No need for a meta element.

<!DOCTYPE html>
<html>
<head
    data-details="52:AS6[rxSdsMd4RgYXJgeabsRAVBZ:0406139009]" 
    data-policyId="1234567890"
    data-partyId="0987654321"
    data-emailAddress="user@email.com"
    data-error="49"
    data-subsessionid="bffd5bc0-a03e-42e5-a531-50529dae57e3">
</head>

Using Microdata

You could create a vocabulary, but that’s not required for local use.

<!DOCTYPE html>
<html>
<head itemscope>
  <meta itemprop="details" content="52:AS6[rxSdsMd4RgYXJgeabsRAVBZ:0406139009]" />
  <meta itemprop="policyId" content="1234567890" />
  <meta itemprop="partyId" content="0987654321" />
  <link itemprop="emailAddress" href="mailto:user@email.com" /> <!-- or use a meta element if you don’t want to provide a full URI with "mailto:" scheme -->
  <meta itemprop="error" content="49" />
  <meta itemprop="subsessionid" content="bffd5bc0-a03e-42e5-a531-50529dae57e3" />
</head>

Using data in a script

The script element can be used for data blocks. You can choose any format that suits your needs. Example with plain text:

<!DOCTYPE html>
<html>
<head>
  <script type="text/plain">
    details = 52:AS6[rxSdsMd4RgYXJgeabsRAVBZ:0406139009]
    policyId = 1234567890
    partyId = 0987654321
    emailAddress = user@email.com
    error = 49
    subsessionid = bffd5bc0-a03e-42e5-a531-50529dae57e3
  </script>
</head>


回答3:

What if you try using the data- format to add a custom attribute to them, something like data-type or data-name and omitting the real name attribute or maybe setting it all to "abstract" or something (I donno if the validator will give problems for repeated meta names):

<meta data-name="details" content="52:AS6[rxSdsMd4RgYXJgeabsRAVBZ:0406139009]" />

So you could reference to that data-name to work with your meta stuff...

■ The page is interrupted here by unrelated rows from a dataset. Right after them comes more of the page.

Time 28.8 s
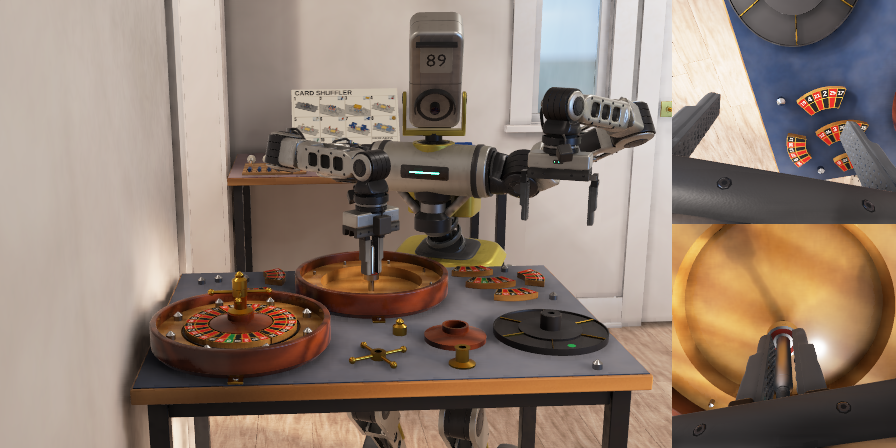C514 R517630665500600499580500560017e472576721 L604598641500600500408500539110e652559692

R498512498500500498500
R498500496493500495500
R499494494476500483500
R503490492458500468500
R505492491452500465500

http://html5doctor.com/html5-custom-data-attributes/



回答4:

Either option would technically work, although the solution could come down to how your organisation feels about page validation.

As you say, adding information into custom metadata tags will invalidate your markup.

For my organisation, page validation is part of technical accessibility and is considered very important. Doing anything that would prevent pages from validating would not be allowed.

I wouldn't attempt to register new metadata names and values as these are specific to your organisation and not for public use.

I would probably leave this information as HTML comments if this is already working for your organisation.